Foto: Local Coordination Committees in Syria/AP/dapd

Beirut - Kofi Annan, der Beauftragten der Vereinten Nationen und der Arabischen Liga, glaubt noch an ein Gelingen des von ihm vermittelten UN-Friedensplanes: Die syrische Regierung hatte laut Annan für Dienstag einem Rückzug der Armee aus den Städten zugestimmt, damit binnen 48 Stunden eine Waffenruhe umgesetzt werden kann. Es sei noch zu früh, um seinen Friedensplan und die darin vorgesehene Waffenruhe für gescheitert zu erklären, sagte der frühere UNO-Generalsekretär am Dienstag im türkischen Hatay nach Besuchen in Flüchtlingslagern an der Grenze zu Syrien.

Panzer beschießen Homs

Trotzdem geht der anhaltende Beschuss zweier Protesthochburgen am Dienstag weiter. Beim Bombardement der Stadt Homs seien mindestens 27 Menschen ums Leben gekommen und 70 verletzt worden, die meisten von ihnen Frauen und Kinder, berichteten Oppositionelle. Die Menschen hätten sich in Schulen geflüchtet, doch einige der Gebäude seien getroffen worden. Auch Hama wurde den Angaben zufolge erneut beschossen. Nördlich der Stadt seien vier Menschen bei einem Militäreinsatz in Kafar Seita getötet worden. Sowohl in Homs als auch in Hama seien immer noch Panzer stationiert. Um den Friedensplan des UN-Gesandten Kofi Annan zu erfüllen, muss der syrische Staatschef Bashar al-Assad bis Mitternacht seine Truppen aus den Städten abziehen und den Einsatz schwerer Waffen beenden. Ab Donnerstagmorgen soll dann ein völliger Waffenstillstand herrschen.

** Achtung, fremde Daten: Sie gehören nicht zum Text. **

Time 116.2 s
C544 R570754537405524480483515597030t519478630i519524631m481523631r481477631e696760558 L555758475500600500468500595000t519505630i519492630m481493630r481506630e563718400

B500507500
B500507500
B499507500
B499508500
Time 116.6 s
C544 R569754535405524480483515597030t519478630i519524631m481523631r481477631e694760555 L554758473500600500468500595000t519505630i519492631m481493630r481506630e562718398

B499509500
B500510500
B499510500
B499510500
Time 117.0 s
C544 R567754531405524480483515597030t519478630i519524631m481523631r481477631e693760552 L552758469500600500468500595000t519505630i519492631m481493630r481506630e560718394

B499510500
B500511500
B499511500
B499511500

Die syrische Opposition werde einen nur teilweisen Waffenstillstand nicht akzeptieren, erklärte die Sprecherin des Syrischen Nationalrats, Basma Kodmani, in Genf. Die Truppen müssten die Gewalt nach dem Friedensplan heute stoppen. Bisher gebe es aber keine Hinweise, dass die Regierung die Soldaten aus den städtischen Gebieten abziehe. Die Festnahmen, die Zerstörung von Häusern sowie der Beschuss durch Panzer und Flugabwehr-Geschütze gehe weiter. Die Freie Syrische Armee der Aufständischen werde weiterkämpfen, wenn Assad seine Truppen und Panzer nicht aus den Städten abziehe, sagte ihr Sprecher Oberst Kassem Saad al-Din.

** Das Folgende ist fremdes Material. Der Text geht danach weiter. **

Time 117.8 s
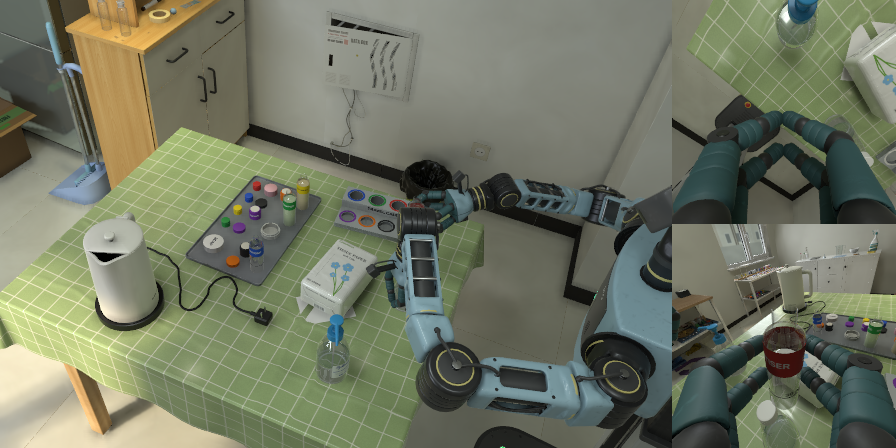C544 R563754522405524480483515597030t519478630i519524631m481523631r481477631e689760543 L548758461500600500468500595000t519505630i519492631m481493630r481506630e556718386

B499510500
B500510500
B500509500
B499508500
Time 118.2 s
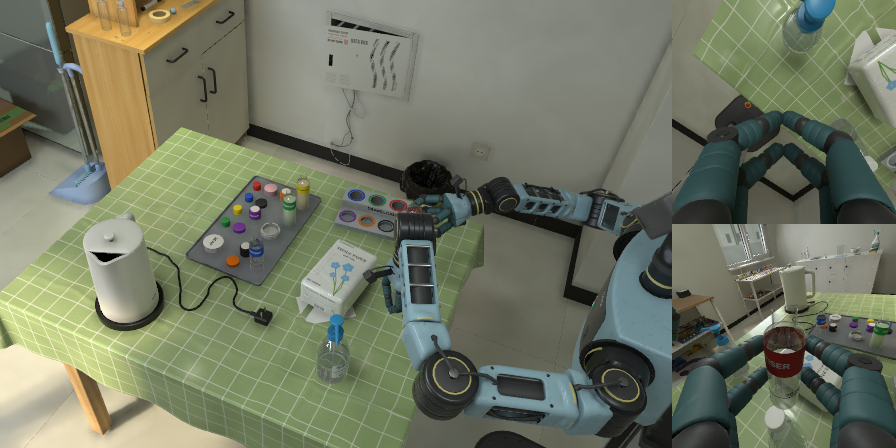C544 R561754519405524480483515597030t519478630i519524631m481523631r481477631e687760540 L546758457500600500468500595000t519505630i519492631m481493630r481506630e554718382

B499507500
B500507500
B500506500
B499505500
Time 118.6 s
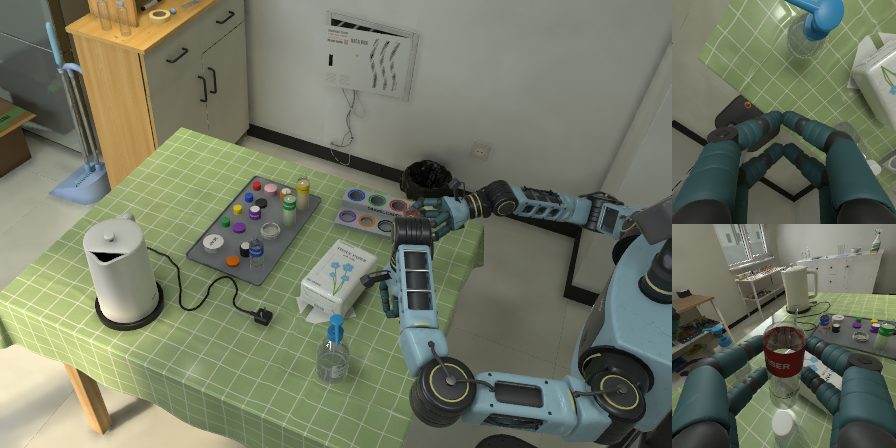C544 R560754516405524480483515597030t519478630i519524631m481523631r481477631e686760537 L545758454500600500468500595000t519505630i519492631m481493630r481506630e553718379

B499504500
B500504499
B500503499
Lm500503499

Große internationale Kritik

Auch Deutschlands Außenminister Guido Westerwelle kritisierte das anhaltende Vorgehen Assads gegen das eigene Volk. "Wir müssen leider feststellen, dass die Gewalt in Syrien trotz internationaler Zusagen nicht abreißt", sagte er. "Ich setze darauf, dass Russland Damaskus deutlich macht, dass ein Ende der Gewalt jetzt erfolgen muss und das Spielen auf Zeit keine Alternative mehr ist." Ein Sprecher des französischen Außenministeriums nannte Aussagen über einen Truppenabzug nach Auswertung von Satellitenbildern eine glatte Lüge.

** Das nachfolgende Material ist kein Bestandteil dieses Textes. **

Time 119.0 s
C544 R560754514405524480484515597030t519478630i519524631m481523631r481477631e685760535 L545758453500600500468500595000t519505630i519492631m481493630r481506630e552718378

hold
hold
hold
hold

Russland forderte die syrische Regierung auf, bei der Umsetzung des Friedensplans entschiedener vorzugehen. Zugleich appellierte der russische Außenminister Sergej Lawrow nach einem Treffen mit seinem syrischen Kollegen Walid al-Mualem an die internationalen Staaten, ihren Einfluss bei der syrischen Opposition geltend zu machen und auf einen Waffenstillstand zu dringen. Mualem habe ihm gesagt, die Regierung habe mit der Umsetzung der Forderungen bezüglich der "Anwendung von Waffen" in syrischen Städten begonnen, erklärte Lawrow. Die chinesische Regierung bekräftigte die Hoffnung, die syrische Regierung und Opposition würden den Waffenstillstand sofort einhalten.

Das Verhalten Russlands und Chinas ist entscheidend für die Zukunft des Assad-Regimes, da sie bisher eine scharfe Resolution des Sicherheitsrats gegen die syrische Führung mit ihrem Veto verhindern. Russland ist ein langjähriger Verbündeter und wichtigster Waffenlieferant Syriens. UN-Schätzungen zufolge haben die Truppen Assads seit Beginn des Aufstandes vor gut einem Jahr mehr als 9000 Menschen getötet.

Mualem erklärte unterdessen, die syrische Führung habe bereits einige ihrer Truppen entsprechend dem Friedensplan aus Städten abgezogen. Zugleich stellte der Minister jedoch neue Forderungen. So verlangte er Garantien Annans, dass die bewaffneten Aufständischen die Waffenruhe tatsächlich einhielten. Zudem wolle Syrien ein Mitspracherecht bei der Zusammensetzung der internationalen Beobachtergruppe, die die Umsetzung des Waffenstillstandes überwachen soll. In einem Telefonat habe Annan ihm versichert, dass die Aufständischen nach dem Waffenstillstand entwaffnet würden, sagte Mualem in Moskau.

Annan selbst lehnte Vorbedingungen für die Waffenruhe ab. Zugleich nannte er es zu früh, den Friedensplan für gescheitert zu erklären. Er appellierte an alle Parteien, die Gewalt bis Donnerstag zu stoppen.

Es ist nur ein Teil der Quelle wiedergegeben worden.